Seaman's main interests lie along the intersection of digital media,
electrochemical computing, and artificial intelligence: an eclectic and
productive combination. While it is beyond my abilities to judge the
aesthetic value of his art, what is clear from the onset is a series of very
serious academic ideas drives his creative urges. In fact, he does not seem
to view his art qua art, but as part of an interdisciplinary effort to create
artificial intelligence in a wholly new form, the "Benevolence Engine."

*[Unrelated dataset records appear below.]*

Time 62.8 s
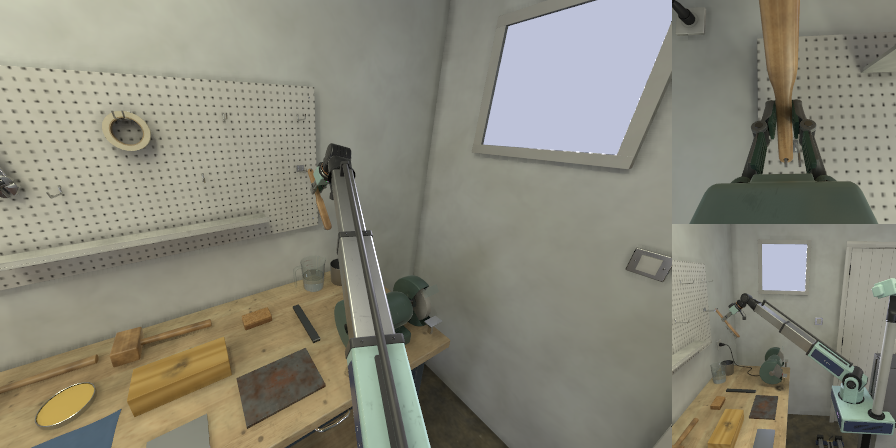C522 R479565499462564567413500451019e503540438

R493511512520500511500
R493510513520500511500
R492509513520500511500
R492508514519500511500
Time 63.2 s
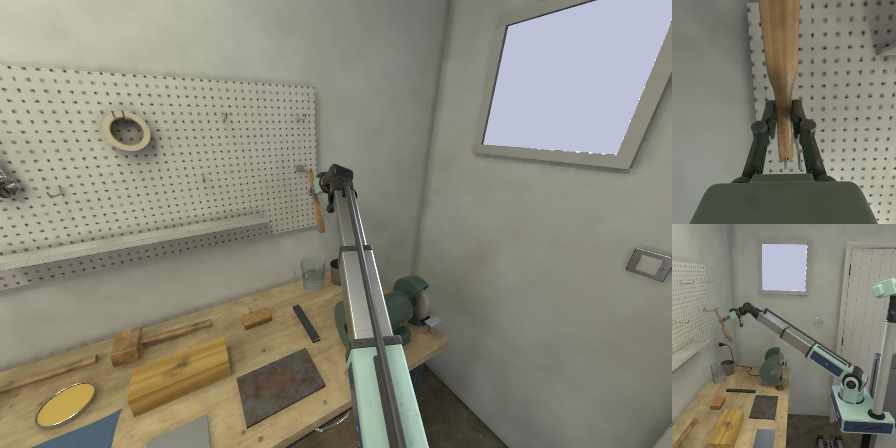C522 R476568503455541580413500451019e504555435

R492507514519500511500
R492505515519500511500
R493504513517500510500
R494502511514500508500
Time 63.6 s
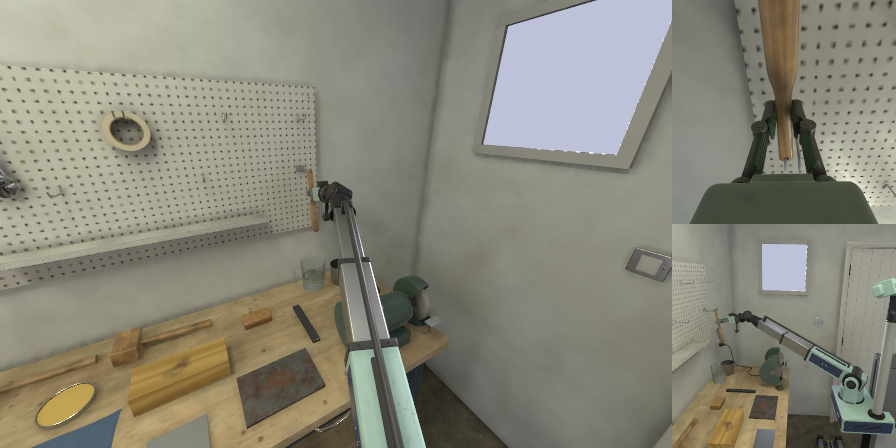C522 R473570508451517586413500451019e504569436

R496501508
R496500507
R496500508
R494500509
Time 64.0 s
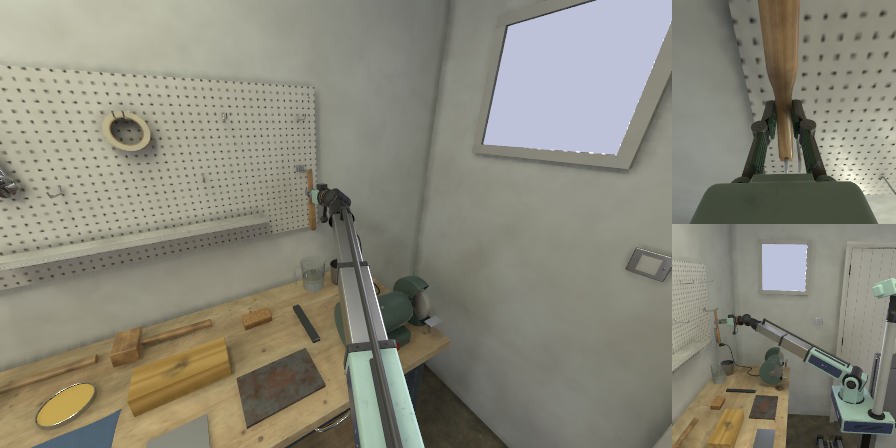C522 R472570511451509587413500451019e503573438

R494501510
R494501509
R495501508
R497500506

First, Seaman is most well-known for his "Recombinant Poetics" and "Database
Aesthetics", where he clarifies the nature of art in the digital age as one
of Deleuzian recombination, touching in the aesthetic realm many of the same
concepts that Ian Boghost arrives at through his study of gaming in "Unit
Operations." In his "Recombinant Poetics", Seamna states "human processes
become intermingled on the highest level with machine functionality in the
service of human expression" and so this Deleuzian assemblage is the truly
defining mark of art and media in our time. This does not dispose of the
human body however, as "An embodied approach to computing acknowledges the
importance of the physicality of experience as it falls within the continuum
that bridges the physical with the digital" yet combines our sensibilities
with the abilities of machines to produce ever new media combinations so that
"database aesthetics put the poetic nature of composition, media
configuration, sequence...in line with the constraint-based nature of
combinatorics."
However, in his latest project Seaman, with his co-conspirator the famous
physicist Rossler, is to create "Neosentience" - in other words a "sentient
robotic entity to be a system that could exhibit the following
functionalities: It learns; It intelligently navigates; It interacts via
natural language; It generates simulations of behavior (it thinks about
potential behaviors) before acting in physical space; It is creative in some
manner; it comes to have a deep situated knowledge of context through
multi-modal sensing; It displays mirror competence" No small order, and
furthermore, Seaman's real contribution is his unique perspective on the
simulation of the social part of intelligence, since the operations of each
machine "can be stopped in an attempt to simulate in favor of the other's
goals. In this case, the invention of an hallucinated other center of
optimization occurs. This is the invention of benevolence." He goes into more
detail in his paper on "Electrochemical Computing" where learning lessons for
dynamical systems and (I assume) artificial life, he defines a "Thoughtbody"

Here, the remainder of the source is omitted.